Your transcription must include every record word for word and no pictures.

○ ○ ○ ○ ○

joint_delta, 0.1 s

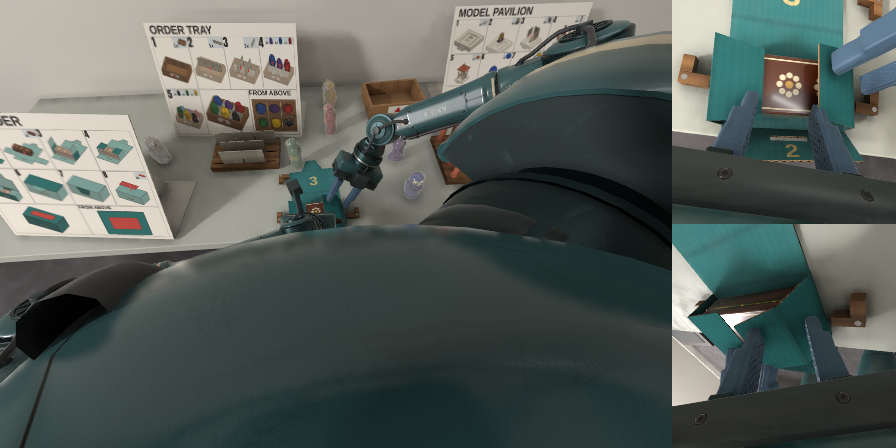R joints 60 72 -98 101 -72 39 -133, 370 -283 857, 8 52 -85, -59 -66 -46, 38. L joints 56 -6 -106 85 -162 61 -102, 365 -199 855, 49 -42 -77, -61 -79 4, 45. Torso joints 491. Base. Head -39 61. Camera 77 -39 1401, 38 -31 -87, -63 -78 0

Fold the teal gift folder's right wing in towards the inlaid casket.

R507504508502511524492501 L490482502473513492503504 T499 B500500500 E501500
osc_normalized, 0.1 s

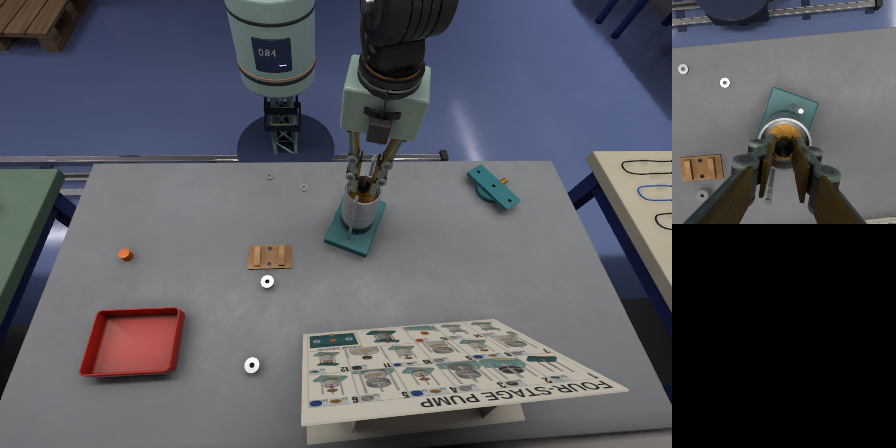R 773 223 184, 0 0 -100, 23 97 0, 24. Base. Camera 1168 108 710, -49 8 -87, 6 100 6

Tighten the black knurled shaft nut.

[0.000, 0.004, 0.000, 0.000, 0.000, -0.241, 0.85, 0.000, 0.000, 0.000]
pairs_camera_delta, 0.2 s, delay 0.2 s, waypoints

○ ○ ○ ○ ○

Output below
joint_delta, 0.1 s

R joints 60 72 -98 101 -72 39 -133, 370 -283 857, 8 52 -85, -59 -66 -46, 38. L joints 56 -6 -106 85 -162 61 -102, 365 -199 855, 49 -42 -77, -61 -79 4, 45. Torso joints 491. Base. Head -39 61. Camera 77 -39 1401, 38 -31 -87, -63 -78 0

Fold the teal gift folder's right wing in towards the inlaid casket.

R507504508502511524492501 L490482502473513492503504 T499 B500500500 E501500
osc_normalized, 0.1 s

R 773 223 184, 0 0 -100, 23 97 0, 24. Base. Camera 1168 108 710, -49 8 -87, 6 100 6

Tighten the black knurled shaft nut.

[0.000, 0.004, 0.000, 0.000, 0.000, -0.241, 0.85, 0.000, 0.000, 0.000]
pairs_camera_delta, 0.2 s, delay 0.2 s, waypoints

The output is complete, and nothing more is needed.